The mode of pearcing anticipates the increase of prevalence in humans.
Nickel allergy associated with SFC with or without autoimmunity is described for the first time by professor Stejskal in 1999 ( http://www.melisa.org/ ), by examining the hypersensitivity in heavy metals in patients with complicated various pathologies of SFC and or FM.
The dermatitis of contact, contact stomatitis, periodontitis, lichen planus, resistance to antibiotics, are described after sensitization to heavy metals.
The resulting inflammation, may occur elsewhere in the body where heavy metals are deposited.
In these patients with CFS the lymphocytic reaction is increased significantly.
The improvement in many patients is observed after replacement of tooth fillings and metal elimination; there is no correlation between the intensity, complaints and the number of amalgam.
The dental amalgam are in contact with mucous membranes of the dental cavity during many years. The practitioner must choose the least corrosive, corrosion which is increased by the acidity, the dental plaque, the intra oral flora.
It is an immunological basis rather than toxicological and genetically linked.
Not only the corrosion of dental amalgam, but also orthopedic implants, may cause rejection, a dermatitis or poor healing in sensitized patients and could cause systemic reactions and general symptoms.
The stainless metal (austenitic: Cr, Mo, Ni), represent a resistant group to corrosion.

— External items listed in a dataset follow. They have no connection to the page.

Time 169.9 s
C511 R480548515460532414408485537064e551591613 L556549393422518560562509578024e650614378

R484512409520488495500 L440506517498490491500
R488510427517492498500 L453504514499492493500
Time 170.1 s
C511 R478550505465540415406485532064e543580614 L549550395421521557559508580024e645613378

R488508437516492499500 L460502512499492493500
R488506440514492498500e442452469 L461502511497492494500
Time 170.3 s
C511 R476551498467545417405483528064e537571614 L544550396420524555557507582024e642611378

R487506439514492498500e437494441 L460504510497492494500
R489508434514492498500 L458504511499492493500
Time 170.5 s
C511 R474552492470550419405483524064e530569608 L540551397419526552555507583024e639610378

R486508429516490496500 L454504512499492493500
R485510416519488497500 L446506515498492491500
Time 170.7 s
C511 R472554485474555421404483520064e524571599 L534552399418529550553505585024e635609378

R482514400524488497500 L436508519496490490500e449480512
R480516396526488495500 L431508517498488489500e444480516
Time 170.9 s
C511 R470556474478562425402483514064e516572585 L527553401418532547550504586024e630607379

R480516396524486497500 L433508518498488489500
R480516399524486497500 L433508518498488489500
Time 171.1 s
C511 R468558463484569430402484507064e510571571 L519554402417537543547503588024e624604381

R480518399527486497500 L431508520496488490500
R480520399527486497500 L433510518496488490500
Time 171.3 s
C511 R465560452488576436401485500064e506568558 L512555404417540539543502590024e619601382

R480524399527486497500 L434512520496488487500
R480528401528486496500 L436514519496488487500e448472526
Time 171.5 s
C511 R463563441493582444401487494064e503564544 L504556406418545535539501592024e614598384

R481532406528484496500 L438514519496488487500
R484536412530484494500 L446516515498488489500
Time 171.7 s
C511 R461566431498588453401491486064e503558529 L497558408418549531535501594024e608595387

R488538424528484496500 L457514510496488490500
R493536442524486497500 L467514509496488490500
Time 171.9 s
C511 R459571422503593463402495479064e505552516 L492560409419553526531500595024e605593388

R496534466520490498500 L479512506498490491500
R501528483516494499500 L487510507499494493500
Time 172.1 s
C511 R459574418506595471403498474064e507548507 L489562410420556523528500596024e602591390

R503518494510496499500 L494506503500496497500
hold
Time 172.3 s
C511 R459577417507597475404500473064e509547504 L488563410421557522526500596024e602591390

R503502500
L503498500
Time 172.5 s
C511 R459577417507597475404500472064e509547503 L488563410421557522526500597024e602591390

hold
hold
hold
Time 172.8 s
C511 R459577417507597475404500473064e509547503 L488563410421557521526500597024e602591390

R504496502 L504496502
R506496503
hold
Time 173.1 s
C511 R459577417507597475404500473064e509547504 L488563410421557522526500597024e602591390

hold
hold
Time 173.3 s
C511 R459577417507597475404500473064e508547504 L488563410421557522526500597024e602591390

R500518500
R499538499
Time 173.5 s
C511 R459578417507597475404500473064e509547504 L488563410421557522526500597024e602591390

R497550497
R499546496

The metal released by ionization, can be deposited in the surrounding tissues where metalose,from then on, the Ni, phagocytosed by macrophages plays a central role in inflammatory process.
The inhalation of cigarette smoke and absorption of nickel food may trigger an allergy of type 4 and contribute to the SFC and muscular pains.
The allergy in Ni with regard to general and diffuse symptoms such as CFS and FM is not completely understood and probably underestimated.
The patch test can aggravate the existing allergy.
Therapeutic Applications summary
A strategy detection of all immunological disturbances, as allowed the Melisa test, accompanied by a therapeutic action to aiming concomitantly to ...
- of metallic detoxication (WITHOUT DEMINERALIZING !),
- inhibition of carcinogenesis
- And a high anti-oxidizing activity
Take NKL Action Program Which groups together in a single package and for a full month of use, the various products and substances necessary to achieve these objectives
The human exposure to nickel pollution has the potential to create a variety of pathological effects such as, skin allergies, lung fibrosis, cardiovascular and renal diseases, which the most serious is linked to the carcinogenic activity.
The fibromyalgia (FM) and the Chronic Fatigue Syndrome (CFS) are also implicated.
The exact mechanism of carcinogenesis induced by nickel is not known and has been the subject of numerous experimental and epidemiological investigations. The nickel particularly at high dose has an obvious property of mutagenic and genotoxic activity.